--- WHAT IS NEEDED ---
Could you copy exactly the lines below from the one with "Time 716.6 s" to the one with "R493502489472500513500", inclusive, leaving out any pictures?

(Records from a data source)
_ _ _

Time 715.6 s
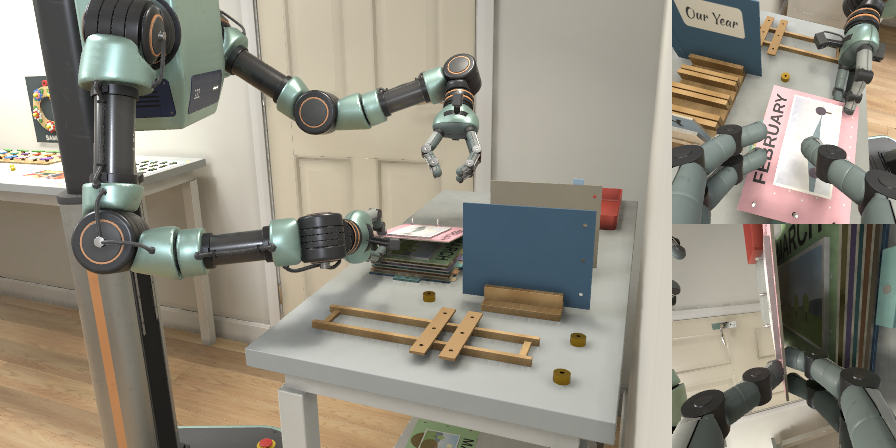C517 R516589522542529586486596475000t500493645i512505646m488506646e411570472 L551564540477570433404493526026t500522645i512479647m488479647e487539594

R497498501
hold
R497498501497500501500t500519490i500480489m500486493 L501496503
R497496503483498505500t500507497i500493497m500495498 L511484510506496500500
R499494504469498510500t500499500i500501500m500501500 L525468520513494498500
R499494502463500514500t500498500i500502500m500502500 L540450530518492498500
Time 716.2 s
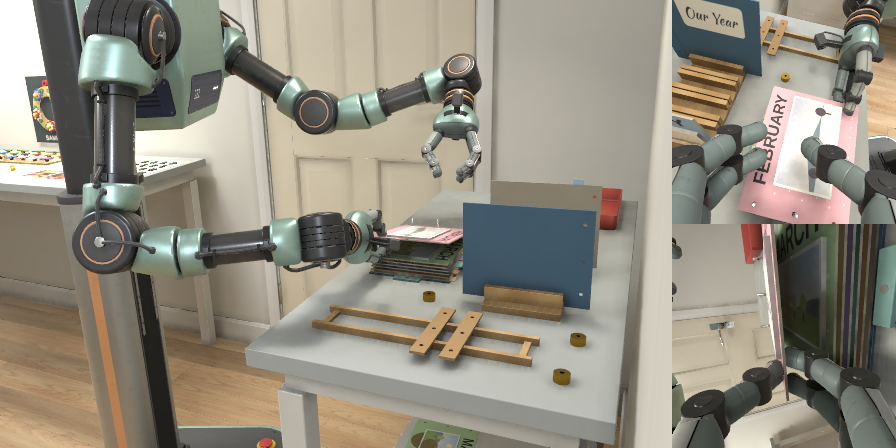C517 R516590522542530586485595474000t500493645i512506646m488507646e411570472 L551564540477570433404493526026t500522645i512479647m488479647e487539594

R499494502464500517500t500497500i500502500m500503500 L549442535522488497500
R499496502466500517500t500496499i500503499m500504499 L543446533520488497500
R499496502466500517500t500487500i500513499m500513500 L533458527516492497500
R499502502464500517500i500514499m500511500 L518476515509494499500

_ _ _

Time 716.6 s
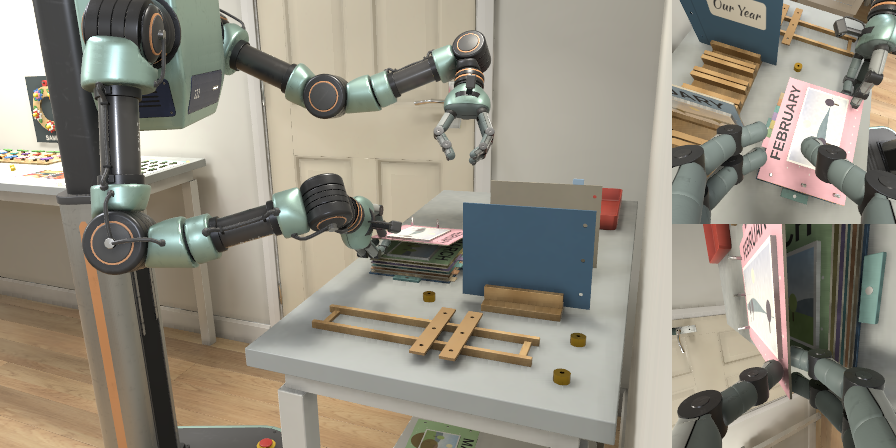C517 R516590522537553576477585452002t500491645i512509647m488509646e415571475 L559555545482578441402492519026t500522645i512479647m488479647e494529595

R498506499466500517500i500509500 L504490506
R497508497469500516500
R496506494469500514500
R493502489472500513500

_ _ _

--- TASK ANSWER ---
Time 716.6 s
C517 R516590522537553576477585452002t500491645i512509647m488509646e415571475 L559555545482578441402492519026t500522645i512479647m488479647e494529595

R498506499466500517500i500509500 L504490506
R497508497469500516500
R496506494469500514500
R493502489472500513500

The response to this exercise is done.